Each year, seasonal influenza affects around 10% of European citizens, causing hundreds of thousands of hospitalisations across the continent. And while vaccines do exist, the highly variable nature of the influenza virus means sensitive groups like children and the elderly have to get vaccinated every year.
Since these vaccines are based on predictions of the evolution of virus strains, mismatches occur quite frequently – which explains why the development of a universal vaccine, capable of tackling all variations of the virus, has been high of researchers’ agendas for years. Most recently in 2015, the strain has changed at last minute, making the vaccine less effective than initially expected.
A new study conducted on mice has just brought researchers at the United States’ National Institute of Allergy and Infectious Diseases (NIAID) one step closer to this achievement. By presenting a cocktail of flu proteins to the immune system, the team found out that they can induce immunity to strains that the animals have never encountered.
‘For a decade or more, it has been a big dream of the influenza community to develop a universal influenza vaccine, one that would provide you protection against multiple current or future strains of influenza, whether they are from humans or animals,’ study researcher Jeff Taubenberger, a pathologist and infectious-disease specialist at NIAID, said. ‘What we have done is design a strategy where you don’t have to think about matching the vaccine antigen to the virus at all.’

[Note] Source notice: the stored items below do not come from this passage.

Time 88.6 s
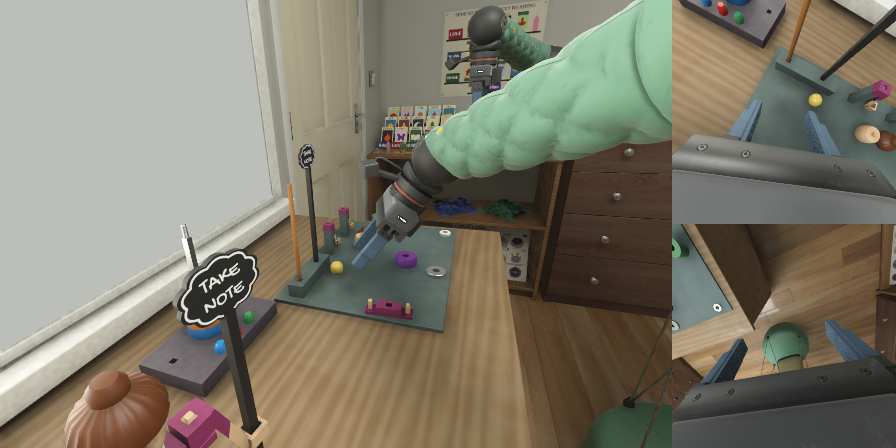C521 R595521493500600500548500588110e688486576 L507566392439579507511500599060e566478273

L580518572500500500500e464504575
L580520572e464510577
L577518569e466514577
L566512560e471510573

To get to this result, the team used a virus-like particle vaccine cocktail that expressed four of the 16 common H proteins (H1, H3, H5 and H7). H1 and H3 have been the major causes of human seasonal flu since 1918, while H5 and H7 have caused flu outbreaks among bird populations which had pandemic potential.
‘What we got was really kind of unexpected and kind of remarkable,’ Taubenberger said. ‘Almost all of the animals that received the novel vaccine survived, including mice infected with the 1918 influenza virus, H5N1 or H7N9 bird influenza viruses, and importantly mice that were challenged with viruses that expressed hemagglutinin subtypes that were not in the vaccine at all, viruses that expressed H2, H6, H10, and H11. You are challenging the mice with viruses that have a completely different protein on its surface that are not in the vaccine, so the mice should theoretically not have immunity to it.’

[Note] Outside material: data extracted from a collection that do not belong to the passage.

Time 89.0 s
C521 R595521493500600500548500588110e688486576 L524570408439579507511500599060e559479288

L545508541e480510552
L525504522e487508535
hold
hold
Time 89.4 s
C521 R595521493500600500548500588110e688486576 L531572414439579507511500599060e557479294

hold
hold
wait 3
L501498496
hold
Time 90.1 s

About 95 percent of the mice administered with the mix were found to be protected against the eight strains of flu tested. This level of protection surpassed the expectations of the team, to the point that they are still unsure how it even works. Unlike in other vaccines, it would seem that the antibody response is not the main reason the new spray works: T cells, a type of white blood cell, might also be playing a role, according to Taubenberger.
The researchers are now investigating how the vaccine works, and they already demonstrated that it was effective for at least 6 months. They’re also testing it in ferrets, which are the animals most often used to mimic how humans catch and resist the flu. If those tests show promising results, human safety trials for the new vaccine could begin next year, with clinical trials for effectiveness starting the year after that, Taubenberger said.